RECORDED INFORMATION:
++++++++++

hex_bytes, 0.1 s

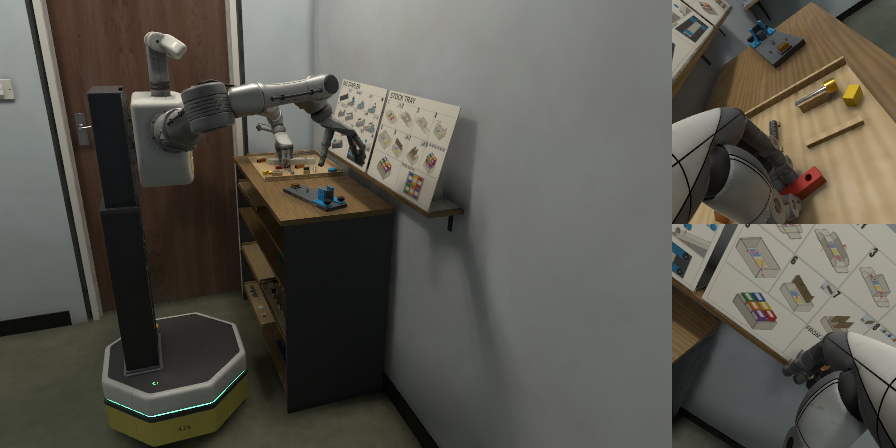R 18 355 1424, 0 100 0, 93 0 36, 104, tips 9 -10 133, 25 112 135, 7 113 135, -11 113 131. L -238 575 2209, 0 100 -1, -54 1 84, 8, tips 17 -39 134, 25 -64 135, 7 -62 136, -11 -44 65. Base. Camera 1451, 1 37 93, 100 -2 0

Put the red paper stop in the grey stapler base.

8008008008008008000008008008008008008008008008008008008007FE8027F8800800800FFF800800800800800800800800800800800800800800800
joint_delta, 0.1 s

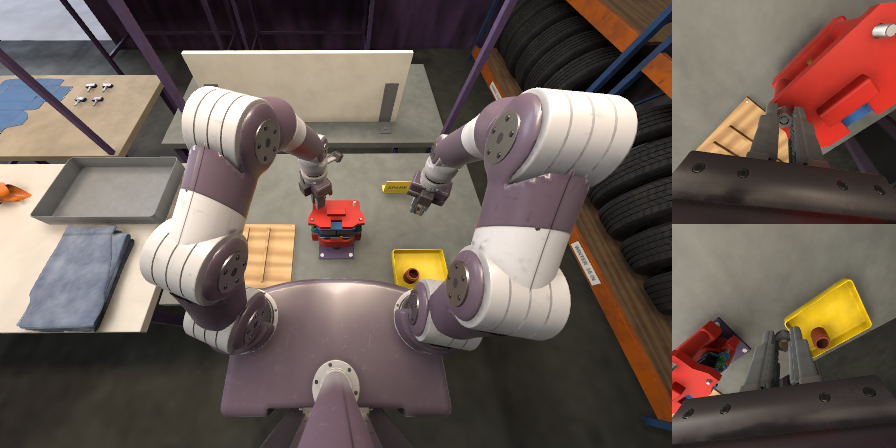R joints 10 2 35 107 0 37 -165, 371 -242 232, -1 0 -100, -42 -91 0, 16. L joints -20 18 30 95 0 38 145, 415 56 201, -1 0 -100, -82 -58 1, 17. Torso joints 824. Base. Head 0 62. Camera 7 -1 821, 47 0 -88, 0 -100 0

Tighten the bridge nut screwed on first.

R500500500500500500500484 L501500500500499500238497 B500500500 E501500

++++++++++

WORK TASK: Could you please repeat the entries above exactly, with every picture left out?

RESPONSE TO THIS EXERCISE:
hex_bytes, 0.1 s

R 18 355 1424, 0 100 0, 93 0 36, 104, tips 9 -10 133, 25 112 135, 7 113 135, -11 113 131. L -238 575 2209, 0 100 -1, -54 1 84, 8, tips 17 -39 134, 25 -64 135, 7 -62 136, -11 -44 65. Base. Camera 1451, 1 37 93, 100 -2 0

Put the red paper stop in the grey stapler base.

8008008008008008000008008008008008008008008008008008008007FE8027F8800800800FFF800800800800800800800800800800800800800800800
joint_delta, 0.1 s

R joints 10 2 35 107 0 37 -165, 371 -242 232, -1 0 -100, -42 -91 0, 16. L joints -20 18 30 95 0 38 145, 415 56 201, -1 0 -100, -82 -58 1, 17. Torso joints 824. Base. Head 0 62. Camera 7 -1 821, 47 0 -88, 0 -100 0

Tighten the bridge nut screwed on first.

R500500500500500500500484 L501500500500499500238497 B500500500 E501500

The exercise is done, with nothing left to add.